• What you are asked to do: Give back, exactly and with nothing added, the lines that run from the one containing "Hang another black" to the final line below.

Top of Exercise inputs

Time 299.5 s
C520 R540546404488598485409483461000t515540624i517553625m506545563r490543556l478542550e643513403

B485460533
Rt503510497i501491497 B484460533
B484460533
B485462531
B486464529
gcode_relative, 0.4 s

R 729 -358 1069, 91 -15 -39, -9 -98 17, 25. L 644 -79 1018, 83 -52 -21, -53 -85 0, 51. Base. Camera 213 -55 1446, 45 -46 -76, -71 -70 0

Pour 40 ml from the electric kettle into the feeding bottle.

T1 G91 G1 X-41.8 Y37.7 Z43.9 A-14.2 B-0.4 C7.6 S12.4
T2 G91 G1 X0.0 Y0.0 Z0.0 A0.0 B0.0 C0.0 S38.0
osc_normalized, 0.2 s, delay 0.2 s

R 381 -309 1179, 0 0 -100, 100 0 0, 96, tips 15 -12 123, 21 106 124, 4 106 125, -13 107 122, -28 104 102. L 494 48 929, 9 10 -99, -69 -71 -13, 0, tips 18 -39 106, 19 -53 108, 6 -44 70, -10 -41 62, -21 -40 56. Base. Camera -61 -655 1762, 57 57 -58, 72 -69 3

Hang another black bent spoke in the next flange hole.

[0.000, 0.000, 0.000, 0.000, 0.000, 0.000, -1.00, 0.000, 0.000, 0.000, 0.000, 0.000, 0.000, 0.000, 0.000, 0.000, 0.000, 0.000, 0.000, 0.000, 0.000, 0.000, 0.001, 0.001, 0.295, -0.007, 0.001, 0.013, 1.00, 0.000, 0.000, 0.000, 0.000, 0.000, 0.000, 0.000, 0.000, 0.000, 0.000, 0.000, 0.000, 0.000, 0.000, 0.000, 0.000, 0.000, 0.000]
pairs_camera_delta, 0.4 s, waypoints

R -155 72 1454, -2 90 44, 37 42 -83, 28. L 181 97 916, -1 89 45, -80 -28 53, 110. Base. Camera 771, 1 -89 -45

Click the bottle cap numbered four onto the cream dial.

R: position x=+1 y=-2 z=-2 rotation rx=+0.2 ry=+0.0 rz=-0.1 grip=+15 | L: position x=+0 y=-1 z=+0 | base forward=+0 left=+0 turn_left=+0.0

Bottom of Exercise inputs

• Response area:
Hang another black bent spoke in the next flange hole.

[0.000, 0.000, 0.000, 0.000, 0.000, 0.000, -1.00, 0.000, 0.000, 0.000, 0.000, 0.000, 0.000, 0.000, 0.000, 0.000, 0.000, 0.000, 0.000, 0.000, 0.000, 0.000, 0.001, 0.001, 0.295, -0.007, 0.001, 0.013, 1.00, 0.000, 0.000, 0.000, 0.000, 0.000, 0.000, 0.000, 0.000, 0.000, 0.000, 0.000, 0.000, 0.000, 0.000, 0.000, 0.000, 0.000, 0.000]
pairs_camera_delta, 0.4 s, waypoints

R -155 72 1454, -2 90 44, 37 42 -83, 28. L 181 97 916, -1 89 45, -80 -28 53, 110. Base. Camera 771, 1 -89 -45

Click the bottle cap numbered four onto the cream dial.

R: position x=+1 y=-2 z=-2 rotation rx=+0.2 ry=+0.0 rz=-0.1 grip=+15 | L: position x=+0 y=-1 z=+0 | base forward=+0 left=+0 turn_left=+0.0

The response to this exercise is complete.